Moja izolacja związana z muzyką i z instrumentem, powtarzalność, wykonywanie tej samej czynności i przyglądanie się jak piętnastolatek, trzydziestolatek i czterdziestodwulatek radzi sobie z tym samym problemem w tym samym ciele okazała się skuteczną bronią na radzenie sobie z wieloma problemami. Dało mi to narzędzia i sposoby, by uczyć się cierpliwości, dostrzec pewne mechanizmy, które nami powodują. Jeśli damy im dojść do głosu i pozwolimy zadziałać, okazują się skutecznym rozwiązaniem i odpowiedzią na wiele kwestii, z którymi wydawałoby się nie mają nic wspólnego.

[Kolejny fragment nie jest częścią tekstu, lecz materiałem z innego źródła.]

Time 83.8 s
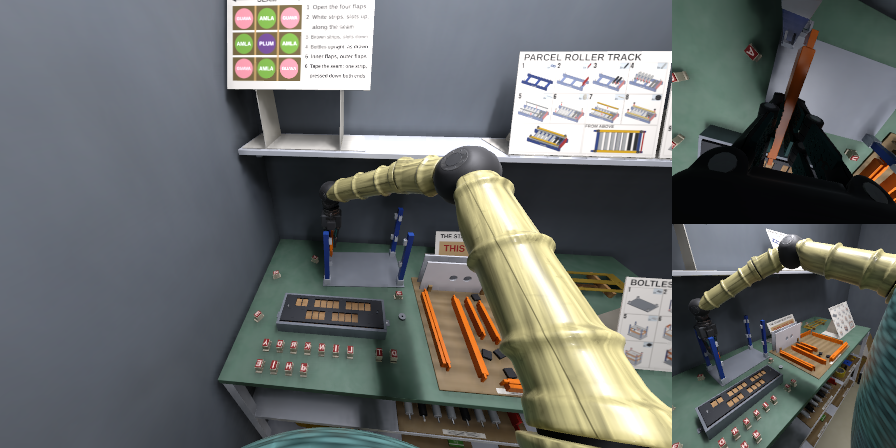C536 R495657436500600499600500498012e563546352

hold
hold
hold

Jeśli pomnożę moją IZOLACJĘ, czyli wynik 86400, o którym wspomniałem na początku, przez ilość zagranych koncertów, ilość prób i godzin ćwiczeń, dochodzę do ogromnych liczb, które same w sobie nie mają jakiegokolwiek znaczenia. Nasze mózgi nie są w stanie zrozumieć i przetworzyć tych wartości na jakieś konkretne wnioski i przydatne informacje. Podobnie jak liczby, dane, miary odległości i wielkości w kosmosie są dla większości ludzi bezużyteczne i na poziomie poznawczym nie wnoszą nic w nasze życie. Jednak istnieją i mają wpływ na wszystko co nas otacza.

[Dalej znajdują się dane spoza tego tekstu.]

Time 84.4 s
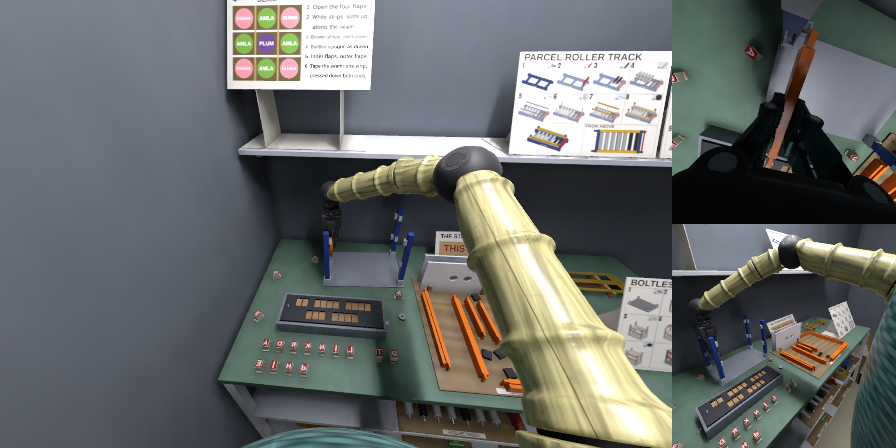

Wiem, że nie piszę tu nic nowego, ze względu na ograniczoność swojej wiedzy i werbalnych możliwości nie mam takich ambicji. Chcę tylko powiedzieć, że są w naszym życiu rzeczy niezmienne i cykliczne wpisane w naszą codzienność od bardzo dawna. Czynności, związki, relacje, schematy i wynikająca z nich powtarzalność, która również może ograniczać i odbierać nam wiele możliwości działania. Doceniajmy i traktujmy je wszystkie jako elementy, które poprzez swoją stałość pozwalają nam dostrzec zmiany, inspirują do ciągłego poszukiwania, warunkują nasz rozwój i zmieniają nasze życie na lepsze.
————————————————————–
Kuba Staruszkiewicz – perkusista i producent muzyczny. Od 1996 roku tworzy i współpracuje z artystami z rozmaitych środowisk. Brał udział w nagraniu ponad czterdziestu wydawnictw płytowych, ścieżek dźwiękowych do filmów, spektakli teatralnych i radiowych oraz w różnego rodzaju produkcjach multimedialnych.
Od 2001 roku przez ponad dekadę związany był z zespołem Pink Freud z którym nagrał pięć albumów. Równocześnie współpracował z przedstawicielami sceny yassowej i jazzowej, Olem Walickim, Tymonem Tymańskim, Leszkiem Możdżerem, Marcinem Maseckim, Tomaszem Stańko, Piotrem Pawlakiem, Mikołajem Trzaską. Uczestniczył w koncertach i nagraniach m.in Barbary Wrońskiej, Brodki, Kasi Nosowskiej, Ani Dąbrowskiej, Gaby Kulki, Natalii Grosiak, Pauliny Przybysz, Smolika, Zbigniewa Wodeckiego, Skubasa, Tomka Organka, Piotra Roguckiego i wielu innych. W 2018 Staruszkiewicz wraz Dawidem Podsiadło, Kortezem i Krzysztofem Zalewskim brał udział w 9ej odsłonie orkiestry Męskiego Grania z którą nagrał utwór Początek. W tym samym roku był odpowiedzialny za stworzenie aranżacji i części muzycznej widowiska Sopot Remake 68. W roku 2019 pod nazwą Pat Jacob, ukazał się materiał z utworami i piosenkami inspirowanymi folkiem i muzyką islandzką, skomponowany i wyprodukowany wraz z Patem Stawińskim. Obecnie współpracuje z Marią Peszek, Natalią Przybysz, Krzysztofem Zalewskim i Muńkiem Staszczykiem.